Een ander dieptepunt in de vaak sneue protesten was een manisch gillende Quinsy Gario die tijdens een sinterklaas intocht kleine kinderen de stuipen op het lijf joeg.
Eigenlijk exact zoals de oer-traditionele Zwarte Piet, toen hij nog Krampus werd genoemd, het zou doen. Toch wel ironisch! Waar zo'n cultus van voortdurende verongelijktheid en zelfverklaard slachtofferschap toch al niet toe kan leiden.
suggestie
De vaak genoemde "eeuwenoude traditie" is die van de altruïstische Goedheiligman die arme jongeren geld gaf en de bedwongen duivel (Piet/Krampus/Ruprecht) bij zich had om ongehoorzame kinderen schrik aan te jagen en voor hun ondeugende gedrag te straffen. Ik durf te stellen dat die oude traditie hier te lande al heel lang door helemaal niemand meer wordt gevierd.
De breed gedragen volkstraditie is die van Sint Nicolaas en Zwarte Piet uit Spanje. Die werd in hoofdzaak gevierd in kleine kring en niet in de landelijke media.
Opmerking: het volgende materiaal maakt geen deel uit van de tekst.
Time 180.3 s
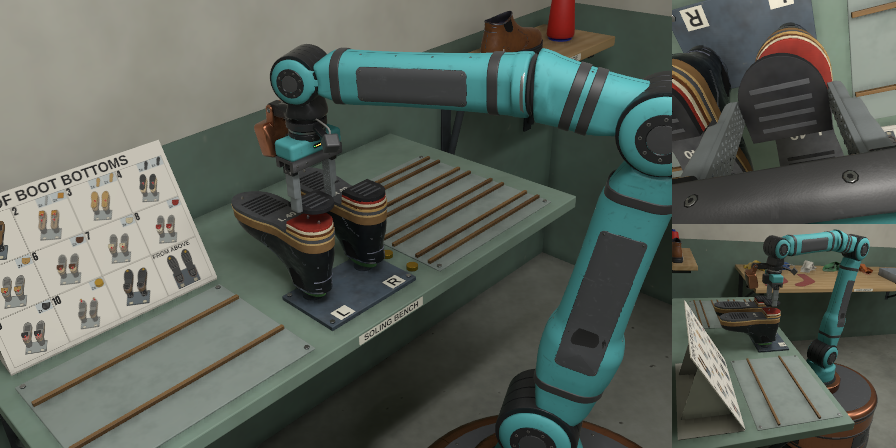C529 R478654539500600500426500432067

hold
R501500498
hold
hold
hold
Die versie is ongeveer anderhalve eeuw oud en daarmee inmiddels ook echt een traditie. Echter, een Sint met een hele schare Zwarte Pieten op tv is een tamelijk recente (vooral commerciële) ontwikkeling en heeft niets van doen met de essentie van deze volkstraditie: Sint en Piet die kinderen belonen met kleine geschenken voor het feit dat ze weer een jaar braaf zijn geweest.
Rationeel of niet, blijkbaar liggen hier voor een bepaalde groep zwaarwegende gevoeligheden, en die moet je niet willen negeren. Het doel van tradities is te verbinden en niet te splijten. Hoe nu recht te doen aan zowel de "etnisch gekwetsten" als aan degenen die het behoud van onze culturele tradities voorstaan? Een goed vervolg van de Sinterklaastraditie lijkt mij gewoon teruggaan naar de nu populaire Sint en Piet die voor een groot deel zijn gevormd naar de ideeën van Schenkman. Dus bij grote publieke evenementen exact 1 Sint Nicolaas, als een soort karikatuur van een oude heiligverklaarde Roomse bisschop, met 1 pikzwarte Zwarte Piet als zijn vaste metgezel. Dat is ook wel zo "divers". Zelfs als de man of vrouw van zichzelf al donker gepigmenteerd is: altijd zwartschminken! En niet praten met een gemaakt-Surinaamse tongval, zoals je soms ook nogall eens hoorde op de NPO.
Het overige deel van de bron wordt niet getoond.